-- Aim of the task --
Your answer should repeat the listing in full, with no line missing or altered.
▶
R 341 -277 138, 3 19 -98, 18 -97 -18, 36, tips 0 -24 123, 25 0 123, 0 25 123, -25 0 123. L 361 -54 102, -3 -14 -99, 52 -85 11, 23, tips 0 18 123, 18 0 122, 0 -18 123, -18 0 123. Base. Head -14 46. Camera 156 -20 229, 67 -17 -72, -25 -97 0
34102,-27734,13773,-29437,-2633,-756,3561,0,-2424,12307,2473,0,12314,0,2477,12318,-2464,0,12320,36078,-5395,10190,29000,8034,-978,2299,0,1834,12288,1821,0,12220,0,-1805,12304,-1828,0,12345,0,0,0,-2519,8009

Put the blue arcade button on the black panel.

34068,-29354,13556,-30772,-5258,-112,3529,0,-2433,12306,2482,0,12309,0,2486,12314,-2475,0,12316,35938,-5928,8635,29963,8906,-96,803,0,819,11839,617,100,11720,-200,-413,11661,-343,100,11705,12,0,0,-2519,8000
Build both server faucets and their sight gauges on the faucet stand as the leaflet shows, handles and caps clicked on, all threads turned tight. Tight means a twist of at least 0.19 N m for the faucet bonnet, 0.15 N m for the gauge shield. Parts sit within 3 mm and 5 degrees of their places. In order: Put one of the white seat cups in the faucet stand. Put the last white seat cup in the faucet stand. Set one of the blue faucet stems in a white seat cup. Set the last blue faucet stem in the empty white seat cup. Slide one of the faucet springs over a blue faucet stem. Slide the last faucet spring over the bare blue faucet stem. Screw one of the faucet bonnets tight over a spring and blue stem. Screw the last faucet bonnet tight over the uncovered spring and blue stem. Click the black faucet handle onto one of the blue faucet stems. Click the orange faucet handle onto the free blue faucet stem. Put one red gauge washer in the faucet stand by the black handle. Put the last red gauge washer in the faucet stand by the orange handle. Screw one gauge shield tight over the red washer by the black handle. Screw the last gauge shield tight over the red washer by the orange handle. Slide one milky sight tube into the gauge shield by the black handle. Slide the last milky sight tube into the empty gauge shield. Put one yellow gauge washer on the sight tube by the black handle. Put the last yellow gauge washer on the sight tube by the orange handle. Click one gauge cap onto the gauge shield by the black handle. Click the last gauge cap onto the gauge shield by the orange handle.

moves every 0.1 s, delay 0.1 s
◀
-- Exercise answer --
R 341 -277 138, 3 19 -98, 18 -97 -18, 36, tips 0 -24 123, 25 0 123, 0 25 123, -25 0 123. L 361 -54 102, -3 -14 -99, 52 -85 11, 23, tips 0 18 123, 18 0 122, 0 -18 123, -18 0 123. Base. Head -14 46. Camera 156 -20 229, 67 -17 -72, -25 -97 0
34102,-27734,13773,-29437,-2633,-756,3561,0,-2424,12307,2473,0,12314,0,2477,12318,-2464,0,12320,36078,-5395,10190,29000,8034,-978,2299,0,1834,12288,1821,0,12220,0,-1805,12304,-1828,0,12345,0,0,0,-2519,8009

Put the blue arcade button on the black panel.

34068,-29354,13556,-30772,-5258,-112,3529,0,-2433,12306,2482,0,12309,0,2486,12314,-2475,0,12316,35938,-5928,8635,29963,8906,-96,803,0,819,11839,617,100,11720,-200,-413,11661,-343,100,11705,12,0,0,-2519,8000
Build both server faucets and their sight gauges on the faucet stand as the leaflet shows, handles and caps clicked on, all threads turned tight. Tight means a twist of at least 0.19 N m for the faucet bonnet, 0.15 N m for the gauge shield. Parts sit within 3 mm and 5 degrees of their places. In order: Put one of the white seat cups in the faucet stand. Put the last white seat cup in the faucet stand. Set one of the blue faucet stems in a white seat cup. Set the last blue faucet stem in the empty white seat cup. Slide one of the faucet springs over a blue faucet stem. Slide the last faucet spring over the bare blue faucet stem. Screw one of the faucet bonnets tight over a spring and blue stem. Screw the last faucet bonnet tight over the uncovered spring and blue stem. Click the black faucet handle onto one of the blue faucet stems. Click the orange faucet handle onto the free blue faucet stem. Put one red gauge washer in the faucet stand by the black handle. Put the last red gauge washer in the faucet stand by the orange handle. Screw one gauge shield tight over the red washer by the black handle. Screw the last gauge shield tight over the red washer by the orange handle. Slide one milky sight tube into the gauge shield by the black handle. Slide the last milky sight tube into the empty gauge shield. Put one yellow gauge washer on the sight tube by the black handle. Put the last yellow gauge washer on the sight tube by the orange handle. Click one gauge cap onto the gauge shield by the black handle. Click the last gauge cap onto the gauge shield by the orange handle.

moves every 0.1 s, delay 0.1 s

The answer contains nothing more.